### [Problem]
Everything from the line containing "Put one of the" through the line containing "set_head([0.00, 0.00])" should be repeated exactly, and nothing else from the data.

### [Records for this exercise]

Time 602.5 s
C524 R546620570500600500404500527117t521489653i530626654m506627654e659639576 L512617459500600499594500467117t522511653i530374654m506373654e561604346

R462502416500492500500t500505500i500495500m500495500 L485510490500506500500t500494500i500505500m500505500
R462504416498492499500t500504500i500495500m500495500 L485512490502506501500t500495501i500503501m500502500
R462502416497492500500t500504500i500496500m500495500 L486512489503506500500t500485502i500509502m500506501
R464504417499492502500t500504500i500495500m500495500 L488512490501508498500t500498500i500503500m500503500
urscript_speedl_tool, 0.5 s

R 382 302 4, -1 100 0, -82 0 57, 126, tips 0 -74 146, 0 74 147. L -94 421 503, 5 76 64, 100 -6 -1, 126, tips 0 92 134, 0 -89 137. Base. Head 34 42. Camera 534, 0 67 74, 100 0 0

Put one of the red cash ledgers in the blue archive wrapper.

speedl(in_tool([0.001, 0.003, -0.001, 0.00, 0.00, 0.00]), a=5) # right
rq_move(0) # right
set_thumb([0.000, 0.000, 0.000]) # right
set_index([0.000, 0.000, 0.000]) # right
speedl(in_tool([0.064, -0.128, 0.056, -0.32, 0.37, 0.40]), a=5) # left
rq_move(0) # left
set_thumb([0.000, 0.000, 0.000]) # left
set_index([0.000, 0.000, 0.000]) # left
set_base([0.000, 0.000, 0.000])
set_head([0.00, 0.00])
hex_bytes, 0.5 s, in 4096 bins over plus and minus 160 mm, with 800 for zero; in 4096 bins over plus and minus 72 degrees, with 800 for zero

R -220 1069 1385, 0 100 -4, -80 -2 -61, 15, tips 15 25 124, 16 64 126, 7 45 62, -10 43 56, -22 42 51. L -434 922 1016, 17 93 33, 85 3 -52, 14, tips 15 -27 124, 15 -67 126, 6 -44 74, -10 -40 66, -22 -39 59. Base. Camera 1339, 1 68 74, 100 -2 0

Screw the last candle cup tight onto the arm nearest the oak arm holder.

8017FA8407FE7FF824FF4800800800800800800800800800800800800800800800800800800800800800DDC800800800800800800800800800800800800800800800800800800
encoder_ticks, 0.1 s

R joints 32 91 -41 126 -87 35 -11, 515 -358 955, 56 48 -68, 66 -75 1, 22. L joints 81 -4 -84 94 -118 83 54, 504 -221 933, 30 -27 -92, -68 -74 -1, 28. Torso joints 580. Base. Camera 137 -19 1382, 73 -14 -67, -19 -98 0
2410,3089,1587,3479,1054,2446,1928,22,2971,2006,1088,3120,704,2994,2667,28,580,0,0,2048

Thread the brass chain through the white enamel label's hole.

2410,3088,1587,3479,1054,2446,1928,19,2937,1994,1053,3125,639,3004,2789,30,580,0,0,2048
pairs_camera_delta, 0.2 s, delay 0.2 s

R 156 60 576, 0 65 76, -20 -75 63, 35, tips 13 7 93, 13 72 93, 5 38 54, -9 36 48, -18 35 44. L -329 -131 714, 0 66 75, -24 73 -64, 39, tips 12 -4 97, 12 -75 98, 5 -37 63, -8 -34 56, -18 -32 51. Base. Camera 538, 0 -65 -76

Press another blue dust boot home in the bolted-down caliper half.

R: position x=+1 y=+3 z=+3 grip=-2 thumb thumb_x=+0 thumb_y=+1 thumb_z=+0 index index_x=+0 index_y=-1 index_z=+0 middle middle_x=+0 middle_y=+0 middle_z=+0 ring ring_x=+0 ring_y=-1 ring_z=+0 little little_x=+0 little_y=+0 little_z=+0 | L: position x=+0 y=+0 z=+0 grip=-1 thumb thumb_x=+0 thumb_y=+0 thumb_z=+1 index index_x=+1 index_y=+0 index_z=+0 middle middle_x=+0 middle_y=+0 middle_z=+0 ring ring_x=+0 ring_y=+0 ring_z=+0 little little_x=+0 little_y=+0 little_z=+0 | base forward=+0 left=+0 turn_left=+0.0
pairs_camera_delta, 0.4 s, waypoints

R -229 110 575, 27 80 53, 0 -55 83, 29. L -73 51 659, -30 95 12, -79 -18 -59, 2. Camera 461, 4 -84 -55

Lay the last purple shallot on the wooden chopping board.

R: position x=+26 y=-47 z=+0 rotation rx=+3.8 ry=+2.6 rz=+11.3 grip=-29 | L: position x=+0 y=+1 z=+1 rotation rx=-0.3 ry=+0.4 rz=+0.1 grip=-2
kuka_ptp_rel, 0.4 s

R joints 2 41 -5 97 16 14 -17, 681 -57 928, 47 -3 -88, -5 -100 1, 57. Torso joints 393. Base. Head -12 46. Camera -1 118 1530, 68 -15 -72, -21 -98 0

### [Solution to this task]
Put one of the red cash ledgers in the blue archive wrapper.

speedl(in_tool([0.001, 0.003, -0.001, 0.00, 0.00, 0.00]), a=5) # right
rq_move(0) # right
set_thumb([0.000, 0.000, 0.000]) # right
set_index([0.000, 0.000, 0.000]) # right
speedl(in_tool([0.064, -0.128, 0.056, -0.32, 0.37, 0.40]), a=5) # left
rq_move(0) # left
set_thumb([0.000, 0.000, 0.000]) # left
set_index([0.000, 0.000, 0.000]) # left
set_base([0.000, 0.000, 0.000])
set_head([0.00, 0.00])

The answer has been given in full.